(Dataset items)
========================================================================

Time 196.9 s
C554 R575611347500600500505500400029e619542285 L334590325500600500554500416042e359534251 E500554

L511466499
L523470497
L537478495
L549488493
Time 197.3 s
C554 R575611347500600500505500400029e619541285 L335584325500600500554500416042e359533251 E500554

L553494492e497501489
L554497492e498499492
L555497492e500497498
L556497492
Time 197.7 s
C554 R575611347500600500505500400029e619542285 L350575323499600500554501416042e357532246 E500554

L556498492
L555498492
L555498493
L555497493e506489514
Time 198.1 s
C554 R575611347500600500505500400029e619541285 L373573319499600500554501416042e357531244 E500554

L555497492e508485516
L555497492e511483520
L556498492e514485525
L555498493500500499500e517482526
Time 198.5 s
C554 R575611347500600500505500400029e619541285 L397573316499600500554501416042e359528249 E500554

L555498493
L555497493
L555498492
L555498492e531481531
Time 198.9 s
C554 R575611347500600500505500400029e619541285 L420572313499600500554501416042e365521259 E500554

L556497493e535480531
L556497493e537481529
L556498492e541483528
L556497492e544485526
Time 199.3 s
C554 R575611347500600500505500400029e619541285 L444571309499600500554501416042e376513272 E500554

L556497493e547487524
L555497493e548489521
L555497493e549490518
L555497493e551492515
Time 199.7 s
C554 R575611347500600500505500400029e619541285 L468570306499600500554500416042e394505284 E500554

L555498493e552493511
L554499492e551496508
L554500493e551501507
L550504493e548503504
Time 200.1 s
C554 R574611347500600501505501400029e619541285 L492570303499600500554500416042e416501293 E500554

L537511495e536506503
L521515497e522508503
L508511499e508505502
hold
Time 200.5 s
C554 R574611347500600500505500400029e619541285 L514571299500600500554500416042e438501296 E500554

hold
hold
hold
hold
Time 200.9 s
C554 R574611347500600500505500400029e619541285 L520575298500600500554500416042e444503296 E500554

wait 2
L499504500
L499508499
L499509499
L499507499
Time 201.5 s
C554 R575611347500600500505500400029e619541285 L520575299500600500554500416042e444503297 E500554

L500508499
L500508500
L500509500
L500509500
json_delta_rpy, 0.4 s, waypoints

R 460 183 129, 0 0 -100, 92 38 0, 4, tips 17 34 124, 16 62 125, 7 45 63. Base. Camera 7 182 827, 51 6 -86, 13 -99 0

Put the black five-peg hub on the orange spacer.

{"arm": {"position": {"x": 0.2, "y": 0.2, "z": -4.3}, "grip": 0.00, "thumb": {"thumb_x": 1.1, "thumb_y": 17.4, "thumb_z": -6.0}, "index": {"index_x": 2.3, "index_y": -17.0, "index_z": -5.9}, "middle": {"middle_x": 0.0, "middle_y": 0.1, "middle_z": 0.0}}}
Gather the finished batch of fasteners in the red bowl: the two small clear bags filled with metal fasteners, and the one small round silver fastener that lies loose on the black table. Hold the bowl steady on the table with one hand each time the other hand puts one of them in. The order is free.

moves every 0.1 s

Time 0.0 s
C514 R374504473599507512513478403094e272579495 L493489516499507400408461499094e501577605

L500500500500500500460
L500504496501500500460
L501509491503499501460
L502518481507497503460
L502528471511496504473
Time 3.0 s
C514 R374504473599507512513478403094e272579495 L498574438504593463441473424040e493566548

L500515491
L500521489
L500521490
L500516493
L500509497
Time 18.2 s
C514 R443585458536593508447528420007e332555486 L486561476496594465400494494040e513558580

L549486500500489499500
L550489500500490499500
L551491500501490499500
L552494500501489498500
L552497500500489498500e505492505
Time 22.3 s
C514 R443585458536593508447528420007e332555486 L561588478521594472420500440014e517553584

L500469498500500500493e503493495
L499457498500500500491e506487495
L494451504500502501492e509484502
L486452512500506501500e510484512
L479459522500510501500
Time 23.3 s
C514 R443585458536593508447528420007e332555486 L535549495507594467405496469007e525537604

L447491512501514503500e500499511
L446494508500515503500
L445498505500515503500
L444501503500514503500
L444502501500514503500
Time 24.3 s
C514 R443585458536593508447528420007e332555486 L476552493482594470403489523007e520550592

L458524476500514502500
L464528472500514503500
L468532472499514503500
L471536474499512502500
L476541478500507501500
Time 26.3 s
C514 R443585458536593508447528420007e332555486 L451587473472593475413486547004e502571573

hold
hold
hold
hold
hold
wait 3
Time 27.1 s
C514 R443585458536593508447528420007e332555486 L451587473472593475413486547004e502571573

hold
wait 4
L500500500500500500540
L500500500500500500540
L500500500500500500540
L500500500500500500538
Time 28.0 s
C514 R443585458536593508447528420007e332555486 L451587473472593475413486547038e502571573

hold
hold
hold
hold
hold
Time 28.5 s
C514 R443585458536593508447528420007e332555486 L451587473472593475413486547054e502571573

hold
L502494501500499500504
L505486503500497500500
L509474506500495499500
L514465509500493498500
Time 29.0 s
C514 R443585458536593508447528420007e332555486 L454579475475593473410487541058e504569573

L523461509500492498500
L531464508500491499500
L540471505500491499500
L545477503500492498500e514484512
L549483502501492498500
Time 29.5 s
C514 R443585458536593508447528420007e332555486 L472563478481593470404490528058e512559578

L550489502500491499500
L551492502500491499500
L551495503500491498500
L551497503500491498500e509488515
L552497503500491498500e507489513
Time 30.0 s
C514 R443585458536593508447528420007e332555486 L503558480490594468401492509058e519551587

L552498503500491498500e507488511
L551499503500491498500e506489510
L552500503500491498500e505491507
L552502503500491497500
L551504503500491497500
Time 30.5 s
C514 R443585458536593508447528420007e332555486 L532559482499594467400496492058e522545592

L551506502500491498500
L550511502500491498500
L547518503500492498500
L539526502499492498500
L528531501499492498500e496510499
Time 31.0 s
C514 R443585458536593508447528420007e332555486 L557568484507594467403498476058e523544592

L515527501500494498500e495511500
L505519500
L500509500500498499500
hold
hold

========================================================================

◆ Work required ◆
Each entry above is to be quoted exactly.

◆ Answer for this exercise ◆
Time 196.9 s
C554 R575611347500600500505500400029e619542285 L334590325500600500554500416042e359534251 E500554

L511466499
L523470497
L537478495
L549488493
Time 197.3 s
C554 R575611347500600500505500400029e619541285 L335584325500600500554500416042e359533251 E500554

L553494492e497501489
L554497492e498499492
L555497492e500497498
L556497492
Time 197.7 s
C554 R575611347500600500505500400029e619542285 L350575323499600500554501416042e357532246 E500554

L556498492
L555498492
L555498493
L555497493e506489514
Time 198.1 s
C554 R575611347500600500505500400029e619541285 L373573319499600500554501416042e357531244 E500554

L555497492e508485516
L555497492e511483520
L556498492e514485525
L555498493500500499500e517482526
Time 198.5 s
C554 R575611347500600500505500400029e619541285 L397573316499600500554501416042e359528249 E500554

L555498493
L555497493
L555498492
L555498492e531481531
Time 198.9 s
C554 R575611347500600500505500400029e619541285 L420572313499600500554501416042e365521259 E500554

L556497493e535480531
L556497493e537481529
L556498492e541483528
L556497492e544485526
Time 199.3 s
C554 R575611347500600500505500400029e619541285 L444571309499600500554501416042e376513272 E500554

L556497493e547487524
L555497493e548489521
L555497493e549490518
L555497493e551492515
Time 199.7 s
C554 R575611347500600500505500400029e619541285 L468570306499600500554500416042e394505284 E500554

L555498493e552493511
L554499492e551496508
L554500493e551501507
L550504493e548503504
Time 200.1 s
C554 R574611347500600501505501400029e619541285 L492570303499600500554500416042e416501293 E500554

L537511495e536506503
L521515497e522508503
L508511499e508505502
hold
Time 200.5 s
C554 R574611347500600500505500400029e619541285 L514571299500600500554500416042e438501296 E500554

hold
hold
hold
hold
Time 200.9 s
C554 R574611347500600500505500400029e619541285 L520575298500600500554500416042e444503296 E500554

wait 2
L499504500
L499508499
L499509499
L499507499
Time 201.5 s
C554 R575611347500600500505500400029e619541285 L520575299500600500554500416042e444503297 E500554

L500508499
L500508500
L500509500
L500509500
json_delta_rpy, 0.4 s, waypoints

R 460 183 129, 0 0 -100, 92 38 0, 4, tips 17 34 124, 16 62 125, 7 45 63. Base. Camera 7 182 827, 51 6 -86, 13 -99 0

Put the black five-peg hub on the orange spacer.

{"arm": {"position": {"x": 0.2, "y": 0.2, "z": -4.3}, "grip": 0.00, "thumb": {"thumb_x": 1.1, "thumb_y": 17.4, "thumb_z": -6.0}, "index": {"index_x": 2.3, "index_y": -17.0, "index_z": -5.9}, "middle": {"middle_x": 0.0, "middle_y": 0.1, "middle_z": 0.0}}}
Gather the finished batch of fasteners in the red bowl: the two small clear bags filled with metal fasteners, and the one small round silver fastener that lies loose on the black table. Hold the bowl steady on the table with one hand each time the other hand puts one of them in. The order is free.

moves every 0.1 s

Time 0.0 s
C514 R374504473599507512513478403094e272579495 L493489516499507400408461499094e501577605

L500500500500500500460
L500504496501500500460
L501509491503499501460
L502518481507497503460
L502528471511496504473
Time 3.0 s
C514 R374504473599507512513478403094e272579495 L498574438504593463441473424040e493566548

L500515491
L500521489
L500521490
L500516493
L500509497
Time 18.2 s
C514 R443585458536593508447528420007e332555486 L486561476496594465400494494040e513558580

L549486500500489499500
L550489500500490499500
L551491500501490499500
L552494500501489498500
L552497500500489498500e505492505
Time 22.3 s
C514 R443585458536593508447528420007e332555486 L561588478521594472420500440014e517553584

L500469498500500500493e503493495
L499457498500500500491e506487495
L494451504500502501492e509484502
L486452512500506501500e510484512
L479459522500510501500
Time 23.3 s
C514 R443585458536593508447528420007e332555486 L535549495507594467405496469007e525537604

L447491512501514503500e500499511
L446494508500515503500
L445498505500515503500
L444501503500514503500
L444502501500514503500
Time 24.3 s
C514 R443585458536593508447528420007e332555486 L476552493482594470403489523007e520550592

L458524476500514502500
L464528472500514503500
L468532472499514503500
L471536474499512502500
L476541478500507501500
Time 26.3 s
C514 R443585458536593508447528420007e332555486 L451587473472593475413486547004e502571573

hold
hold
hold
hold
hold
wait 3
Time 27.1 s
C514 R443585458536593508447528420007e332555486 L451587473472593475413486547004e502571573

hold
wait 4
L500500500500500500540
L500500500500500500540
L500500500500500500540
L500500500500500500538
Time 28.0 s
C514 R443585458536593508447528420007e332555486 L451587473472593475413486547038e502571573

hold
hold
hold
hold
hold
Time 28.5 s
C514 R443585458536593508447528420007e332555486 L451587473472593475413486547054e502571573

hold
L502494501500499500504
L505486503500497500500
L509474506500495499500
L514465509500493498500
Time 29.0 s
C514 R443585458536593508447528420007e332555486 L454579475475593473410487541058e504569573

L523461509500492498500
L531464508500491499500
L540471505500491499500
L545477503500492498500e514484512
L549483502501492498500
Time 29.5 s
C514 R443585458536593508447528420007e332555486 L472563478481593470404490528058e512559578

L550489502500491499500
L551492502500491499500
L551495503500491498500
L551497503500491498500e509488515
L552497503500491498500e507489513
Time 30.0 s
C514 R443585458536593508447528420007e332555486 L503558480490594468401492509058e519551587

L552498503500491498500e507488511
L551499503500491498500e506489510
L552500503500491498500e505491507
L552502503500491497500
L551504503500491497500
Time 30.5 s
C514 R443585458536593508447528420007e332555486 L532559482499594467400496492058e522545592

L551506502500491498500
L550511502500491498500
L547518503500492498500
L539526502499492498500
L528531501499492498500e496510499
Time 31.0 s
C514 R443585458536593508447528420007e332555486 L557568484507594467403498476058e523544592

L515527501500494498500e495511500
L505519500
L500509500500498499500
hold
hold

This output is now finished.